Natural ecosystems continue to evolve all the time. They are in what ecologically is called “dynamic balance”, where balance doesn’t mean that the system is static, but that it changes, maintaining healthy relationships between the components of the ecosystem. Healthy natural environments are those where species are maintained over time, or if they change and numbers dwindle for one species in particular, it is due to the establishment of more relationships with more species within the environment. This happens in “mature” (climax) environments.

Managing natural environments therefore must allow for species to be able to evolve within healthy limits. The growth of alien species is not a healthy change, but the change in dominance of native species over time is. Managing a natural environment then doesn’t mean to keep it static and unchanged, but more to allow the natural evolution of the native species that define that ecosystem.

Good Management Decisions

In today’s world, management has to take into account many more factors than solely managing finances and personnel. Companies and public institutions must also ensure legal, social and environmental standards are implemented; increasingly this involves complying with quality and sustainability standards.

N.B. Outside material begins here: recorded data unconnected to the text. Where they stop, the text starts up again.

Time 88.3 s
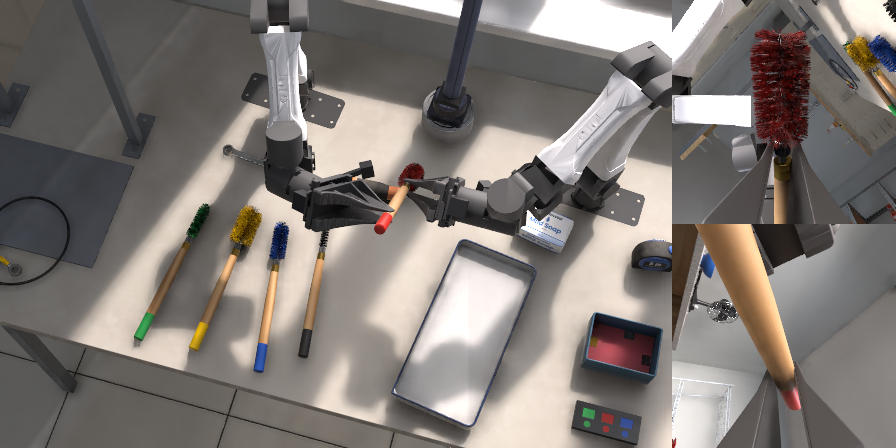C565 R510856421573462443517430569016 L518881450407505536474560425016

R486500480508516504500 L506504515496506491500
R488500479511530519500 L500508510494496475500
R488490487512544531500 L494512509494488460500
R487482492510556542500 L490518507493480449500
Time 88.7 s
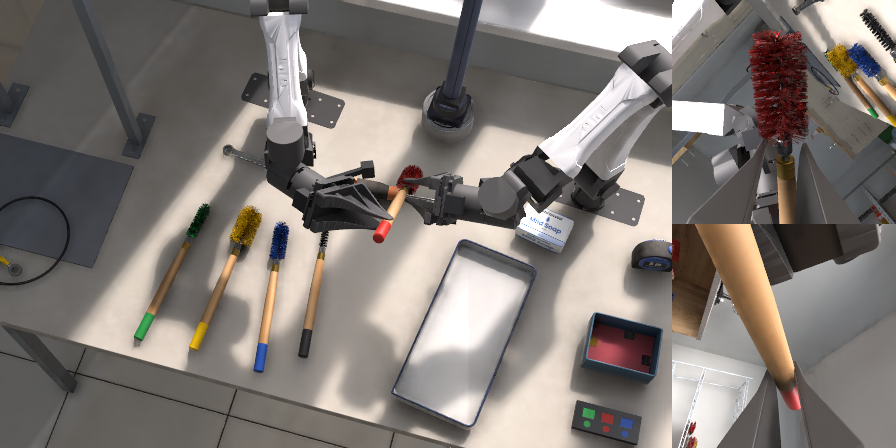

Organising workplace priorities concerning environmental, social and quality standards involves using cleaner production systems and following eco-efficiency and/or sustainability principles.

By eco-efficiency we mean managing workplace activities in a way that maintains or improves the environment, or at least doesn’t damage it. That means:

  • using resources wisely and minimising the use of non-natural substances so that  pollution and health-related issues are reduced, therefore benefiting workers and community health
  • enhancing the conservation of habitats and species
  • preserving genetic and species diversity
  • implementing social and community programs to benefit the community 

When priorities are organised this way, and eco-efficiency principles applied, there may also be financial gains as resources are much better used, while at the same time wastage is reduced. Also, by taking care of workers and community health, by avoiding pollution and workplace accidents, significant savings can be gained in insurances and damage compensation. Another benefit to companies is the enhancement of their public image through implementing socially and environmentally sustainable practices.

Good managers plan. In fact, managing is about thinking. Thinking about the best way to do what needs to be done to accomplish the planned goals. It is also about making things happen in the best way possible with the resources, time, people and skills available.